As TechCrunch points out, TBC had promised that “Tesla Autonomous Electric Vehicles (AEVs) will carry passengers in express, underground tunnels to three underground stations.”

But in emails between TBC president Steve Davis and Clark County Department of Building & Fire Prevention, the TBC boss admits that even if the Teslas did begin using their driver assistance technologies in the Loop, they still wouldn’t be autonomous.

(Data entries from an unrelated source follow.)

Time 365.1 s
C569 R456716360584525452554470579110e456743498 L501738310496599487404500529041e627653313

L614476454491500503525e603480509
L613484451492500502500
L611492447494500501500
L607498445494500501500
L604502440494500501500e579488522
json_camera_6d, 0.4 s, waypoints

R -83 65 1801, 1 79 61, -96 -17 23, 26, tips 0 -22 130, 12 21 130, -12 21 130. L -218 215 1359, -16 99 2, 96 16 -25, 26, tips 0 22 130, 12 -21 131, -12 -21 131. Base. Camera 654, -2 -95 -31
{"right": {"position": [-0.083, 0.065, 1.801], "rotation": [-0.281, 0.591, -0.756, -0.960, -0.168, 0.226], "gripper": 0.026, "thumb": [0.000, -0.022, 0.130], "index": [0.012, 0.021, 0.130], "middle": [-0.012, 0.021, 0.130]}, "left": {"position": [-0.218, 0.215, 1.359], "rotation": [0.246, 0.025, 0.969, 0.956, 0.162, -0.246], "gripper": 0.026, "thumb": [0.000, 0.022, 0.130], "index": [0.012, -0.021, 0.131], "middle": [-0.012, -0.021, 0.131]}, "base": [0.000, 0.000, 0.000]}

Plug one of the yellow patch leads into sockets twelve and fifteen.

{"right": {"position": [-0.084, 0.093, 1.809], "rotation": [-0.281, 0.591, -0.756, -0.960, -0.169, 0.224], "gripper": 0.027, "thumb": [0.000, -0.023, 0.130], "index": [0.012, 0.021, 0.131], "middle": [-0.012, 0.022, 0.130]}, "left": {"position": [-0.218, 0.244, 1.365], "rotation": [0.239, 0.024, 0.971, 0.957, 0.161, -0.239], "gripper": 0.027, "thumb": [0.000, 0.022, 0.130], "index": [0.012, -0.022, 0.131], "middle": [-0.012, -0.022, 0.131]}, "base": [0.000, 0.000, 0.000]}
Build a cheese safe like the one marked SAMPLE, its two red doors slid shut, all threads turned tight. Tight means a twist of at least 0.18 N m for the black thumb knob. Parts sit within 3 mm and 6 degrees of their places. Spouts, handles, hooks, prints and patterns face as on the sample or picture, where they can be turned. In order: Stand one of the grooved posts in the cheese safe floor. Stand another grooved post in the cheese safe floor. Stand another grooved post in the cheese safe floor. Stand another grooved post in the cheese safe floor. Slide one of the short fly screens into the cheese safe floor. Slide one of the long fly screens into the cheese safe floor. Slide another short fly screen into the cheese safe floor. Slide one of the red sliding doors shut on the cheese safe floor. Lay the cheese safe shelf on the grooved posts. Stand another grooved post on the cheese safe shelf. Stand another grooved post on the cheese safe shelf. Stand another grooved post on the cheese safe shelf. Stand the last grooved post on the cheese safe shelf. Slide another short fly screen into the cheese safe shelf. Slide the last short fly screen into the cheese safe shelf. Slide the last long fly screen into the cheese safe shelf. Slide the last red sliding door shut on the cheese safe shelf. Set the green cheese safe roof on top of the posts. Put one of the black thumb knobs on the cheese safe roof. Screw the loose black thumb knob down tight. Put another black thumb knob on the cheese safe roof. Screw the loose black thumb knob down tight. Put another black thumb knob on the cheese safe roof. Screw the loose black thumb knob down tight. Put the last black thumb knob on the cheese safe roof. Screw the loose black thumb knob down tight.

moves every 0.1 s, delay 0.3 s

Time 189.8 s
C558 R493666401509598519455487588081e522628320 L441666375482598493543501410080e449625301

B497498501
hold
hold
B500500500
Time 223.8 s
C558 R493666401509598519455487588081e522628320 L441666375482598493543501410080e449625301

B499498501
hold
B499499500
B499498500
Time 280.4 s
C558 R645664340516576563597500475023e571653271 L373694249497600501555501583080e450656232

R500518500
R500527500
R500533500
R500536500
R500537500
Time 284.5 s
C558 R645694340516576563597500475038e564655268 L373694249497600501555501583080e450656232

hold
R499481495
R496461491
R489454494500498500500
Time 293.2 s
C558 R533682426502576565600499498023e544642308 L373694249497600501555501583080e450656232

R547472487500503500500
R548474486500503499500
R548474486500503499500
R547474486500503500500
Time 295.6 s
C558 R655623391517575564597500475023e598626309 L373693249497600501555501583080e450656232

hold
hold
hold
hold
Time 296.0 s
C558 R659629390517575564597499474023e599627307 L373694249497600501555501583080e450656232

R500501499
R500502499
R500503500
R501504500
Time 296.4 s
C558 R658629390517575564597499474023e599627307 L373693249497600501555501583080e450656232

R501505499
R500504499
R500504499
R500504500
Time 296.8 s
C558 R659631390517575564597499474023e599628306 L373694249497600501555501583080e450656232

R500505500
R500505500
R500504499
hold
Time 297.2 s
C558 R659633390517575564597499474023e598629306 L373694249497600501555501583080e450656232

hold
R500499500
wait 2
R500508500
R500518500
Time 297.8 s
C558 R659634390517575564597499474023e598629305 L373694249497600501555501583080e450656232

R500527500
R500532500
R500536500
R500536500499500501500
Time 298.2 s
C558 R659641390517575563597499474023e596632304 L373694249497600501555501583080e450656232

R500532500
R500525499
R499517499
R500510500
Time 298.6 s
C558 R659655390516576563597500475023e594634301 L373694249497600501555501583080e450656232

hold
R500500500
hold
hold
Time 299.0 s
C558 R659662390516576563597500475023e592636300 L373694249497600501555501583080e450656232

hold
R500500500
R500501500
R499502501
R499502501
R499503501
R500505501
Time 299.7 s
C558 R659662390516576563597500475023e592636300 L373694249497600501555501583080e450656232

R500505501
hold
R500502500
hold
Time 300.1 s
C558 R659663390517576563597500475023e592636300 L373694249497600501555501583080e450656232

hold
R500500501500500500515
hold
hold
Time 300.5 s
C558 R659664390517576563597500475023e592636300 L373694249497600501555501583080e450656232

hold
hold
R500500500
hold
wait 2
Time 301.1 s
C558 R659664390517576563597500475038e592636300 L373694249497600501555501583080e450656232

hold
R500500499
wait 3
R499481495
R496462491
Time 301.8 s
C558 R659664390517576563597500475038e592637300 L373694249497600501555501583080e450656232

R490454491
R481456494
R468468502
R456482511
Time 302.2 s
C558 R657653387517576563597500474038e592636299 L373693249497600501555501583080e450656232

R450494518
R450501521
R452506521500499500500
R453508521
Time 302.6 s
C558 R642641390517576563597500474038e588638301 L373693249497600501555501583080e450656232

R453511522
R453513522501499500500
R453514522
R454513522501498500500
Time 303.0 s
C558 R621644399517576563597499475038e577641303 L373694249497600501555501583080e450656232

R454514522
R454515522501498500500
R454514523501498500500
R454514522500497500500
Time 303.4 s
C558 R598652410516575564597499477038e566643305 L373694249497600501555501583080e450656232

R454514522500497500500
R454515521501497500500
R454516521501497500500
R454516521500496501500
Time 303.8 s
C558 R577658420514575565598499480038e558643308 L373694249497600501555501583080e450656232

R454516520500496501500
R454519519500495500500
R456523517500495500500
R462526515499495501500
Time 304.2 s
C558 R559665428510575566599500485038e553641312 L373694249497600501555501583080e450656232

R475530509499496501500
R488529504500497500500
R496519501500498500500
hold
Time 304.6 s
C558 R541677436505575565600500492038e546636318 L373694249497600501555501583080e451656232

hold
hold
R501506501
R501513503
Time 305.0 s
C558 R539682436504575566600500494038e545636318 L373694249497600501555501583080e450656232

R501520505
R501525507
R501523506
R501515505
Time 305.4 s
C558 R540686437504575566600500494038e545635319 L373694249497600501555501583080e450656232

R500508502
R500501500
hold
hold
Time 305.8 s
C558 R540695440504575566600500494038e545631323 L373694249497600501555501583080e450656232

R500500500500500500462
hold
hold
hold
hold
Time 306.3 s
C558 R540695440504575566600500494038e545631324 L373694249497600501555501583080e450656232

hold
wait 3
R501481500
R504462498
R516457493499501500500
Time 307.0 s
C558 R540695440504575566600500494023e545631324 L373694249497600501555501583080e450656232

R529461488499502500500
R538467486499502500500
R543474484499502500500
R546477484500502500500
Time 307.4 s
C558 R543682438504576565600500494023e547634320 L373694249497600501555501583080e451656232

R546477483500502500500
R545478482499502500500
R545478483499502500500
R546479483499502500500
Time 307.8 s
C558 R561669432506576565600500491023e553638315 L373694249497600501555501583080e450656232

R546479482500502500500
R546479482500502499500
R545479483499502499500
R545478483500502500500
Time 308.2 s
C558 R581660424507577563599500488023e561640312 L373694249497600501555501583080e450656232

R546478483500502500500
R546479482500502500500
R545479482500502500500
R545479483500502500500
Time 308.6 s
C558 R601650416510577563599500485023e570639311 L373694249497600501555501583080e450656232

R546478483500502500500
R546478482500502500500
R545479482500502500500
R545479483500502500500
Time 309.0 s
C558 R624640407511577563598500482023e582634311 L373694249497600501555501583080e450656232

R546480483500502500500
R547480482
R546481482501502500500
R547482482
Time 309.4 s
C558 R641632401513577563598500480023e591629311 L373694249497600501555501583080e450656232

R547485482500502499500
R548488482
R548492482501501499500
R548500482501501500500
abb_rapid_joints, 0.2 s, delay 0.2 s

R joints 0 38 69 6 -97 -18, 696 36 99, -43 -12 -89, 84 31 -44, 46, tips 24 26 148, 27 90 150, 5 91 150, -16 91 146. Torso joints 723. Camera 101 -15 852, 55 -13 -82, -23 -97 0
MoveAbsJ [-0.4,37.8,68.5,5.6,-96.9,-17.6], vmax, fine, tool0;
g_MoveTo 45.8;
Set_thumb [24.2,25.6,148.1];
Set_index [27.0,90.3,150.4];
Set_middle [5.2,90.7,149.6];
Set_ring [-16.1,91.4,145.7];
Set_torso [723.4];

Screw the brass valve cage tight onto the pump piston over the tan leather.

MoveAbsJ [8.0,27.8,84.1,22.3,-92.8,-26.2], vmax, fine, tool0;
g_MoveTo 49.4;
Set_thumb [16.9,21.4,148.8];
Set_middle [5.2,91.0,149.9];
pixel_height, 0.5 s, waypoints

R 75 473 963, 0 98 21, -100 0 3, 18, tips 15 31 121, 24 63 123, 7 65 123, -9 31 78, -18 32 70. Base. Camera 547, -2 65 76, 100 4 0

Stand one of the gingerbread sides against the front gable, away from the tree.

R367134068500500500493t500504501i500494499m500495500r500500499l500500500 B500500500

“These are not ‘autonomous’ nor ‘self-driving’ vehicles,” Davis wrote in an email seen by TechCrunch that clarified the abilities of Tesla’s Autopilot system. Autopilot is currently being investigated by U.S. safety regulators after a serious of crashes.

But even if the Tesla could be made to operate in the loop autonomously, it seems that they’d be obligated to have a driver behind the wheel anyway to assist passengers in the event of an emergency.

Another legal requirement may mean June’s intruder vehicle isn’t the last non-Tesla to make an appearance in the Loop’s tunnels. The Loop must comply with the Americans with Disabilities Act (ADA), and as Tesla does not build a vehicle suitable for carrying disabled user, the TBC has been forced to buy a wheelchair-friendly low-speed electric vehicle TechCrunch believes could be a Tropos Motors Able.